Foire aux questions (FAQ)
Le bail saisonnier est-il obligatoire pour louer sur Airbnb ?
Les conditions générales de la plateforme encadrent déjà la réservation, mais un bail saisonnier reste fortement recommandé pour fixer les règles du séjour et disposer d'un document opposable en cas de litige. En location directe ou via une petite annonce, un contrat écrit devient indispensable.
Peut-on renouveler un bail saisonnier automatiquement ?
Non, la reconduction tacite est exclue. Chaque séjour, même avec le même voyageur, suppose un nouveau contrat. En cas de prolongation, vérifie que l'occupation ne dépasse pas 90 jours consécutifs.
Quel montant de dépôt de garantie demander en location saisonnière ?
Aucun plafond légal ne s'applique, contrairement à la location meublée longue durée limitée à deux mois de loyer. La pratique se situe entre 20 et 30 % du montant du séjour, à adapter selon la valeur du mobilier.
Faut-il un DPE pour louer en saisonnier ?
Le DPE n'est pas une annexe obligatoire du bail saisonnier. En revanche, un classement entre A et E est exigé depuis la loi Le Meur pour obtenir une nouvelle autorisation de changement d'usage, et tous les meublés de tourisme hors résidence principale devront atteindre la classe D en 2034.
Peut-on interdire les animaux dans un bail saisonnier ?
Oui, une clause limitant la présence d'animaux de compagnie est en principe valable.
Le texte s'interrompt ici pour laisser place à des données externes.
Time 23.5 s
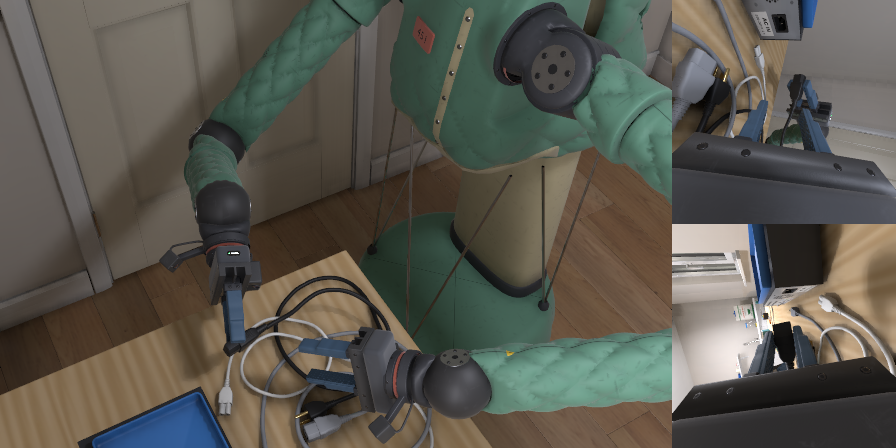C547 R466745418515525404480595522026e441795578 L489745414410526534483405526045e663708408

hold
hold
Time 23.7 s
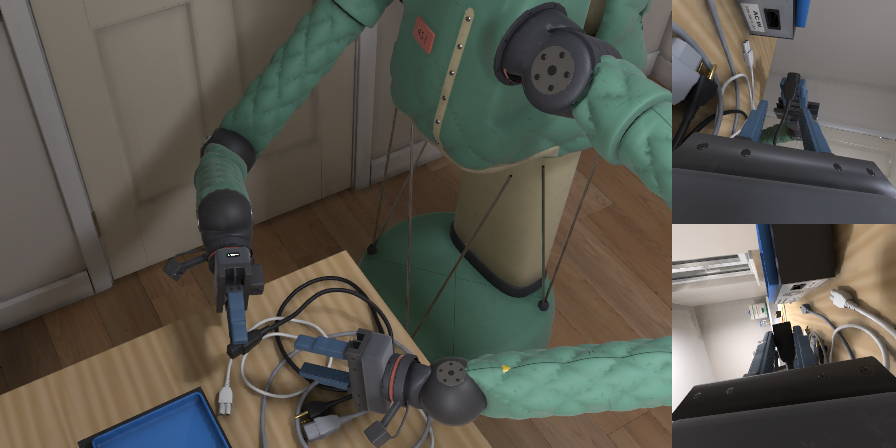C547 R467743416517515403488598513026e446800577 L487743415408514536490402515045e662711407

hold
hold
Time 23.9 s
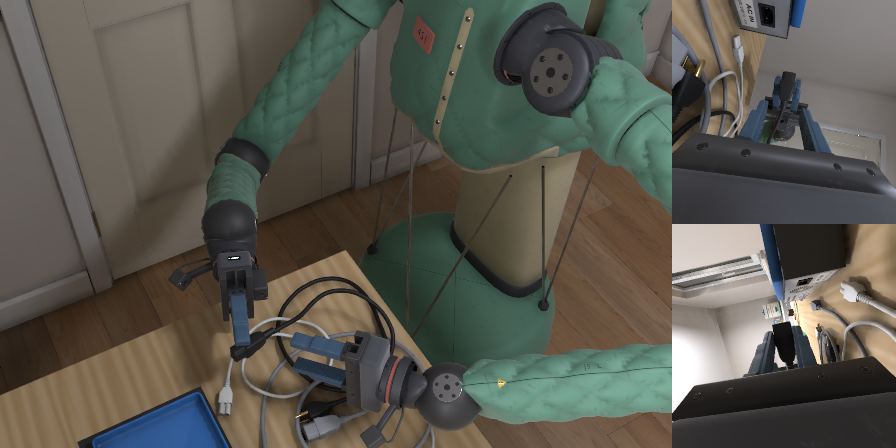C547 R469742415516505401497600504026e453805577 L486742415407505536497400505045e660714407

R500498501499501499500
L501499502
Elle ne peut jamais s'appliquer aux animaux d'assistance, comme les chiens guides pour personnes malvoyantes.
Que se passe-t-il si le locataire refuse de quitter les lieux ?
Le bail saisonnier étant à durée déterminée, l'occupant n'a aucun droit au maintien dans les lieux. Une clause précisant que le logement ne constitue pas sa résidence principale limite le risque de requalification du contrat.
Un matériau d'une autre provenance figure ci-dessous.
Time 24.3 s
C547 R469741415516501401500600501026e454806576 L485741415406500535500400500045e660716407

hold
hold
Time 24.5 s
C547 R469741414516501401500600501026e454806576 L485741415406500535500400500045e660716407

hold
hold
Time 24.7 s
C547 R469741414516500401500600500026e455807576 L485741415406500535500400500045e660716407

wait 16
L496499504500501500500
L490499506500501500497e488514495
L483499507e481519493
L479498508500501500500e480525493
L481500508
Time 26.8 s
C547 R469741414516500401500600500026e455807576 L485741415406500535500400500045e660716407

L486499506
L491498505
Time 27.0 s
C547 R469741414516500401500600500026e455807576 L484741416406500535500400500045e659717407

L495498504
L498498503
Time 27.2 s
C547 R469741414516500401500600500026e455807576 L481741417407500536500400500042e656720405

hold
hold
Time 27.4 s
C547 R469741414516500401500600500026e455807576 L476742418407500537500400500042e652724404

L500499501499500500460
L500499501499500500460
Comment déclarer les revenus d'un bail saisonnier ?
Dans la catégorie des bénéfices industriels et commerciaux (BIC). Au micro-BIC, tu reportes tes recettes brutes sur la 2042 C-PRO et l'abattement s'applique automatiquement. Au régime réel, tu télétransmets une liasse fiscale (formulaires 2031 et 2033) avant de reporter le résultat.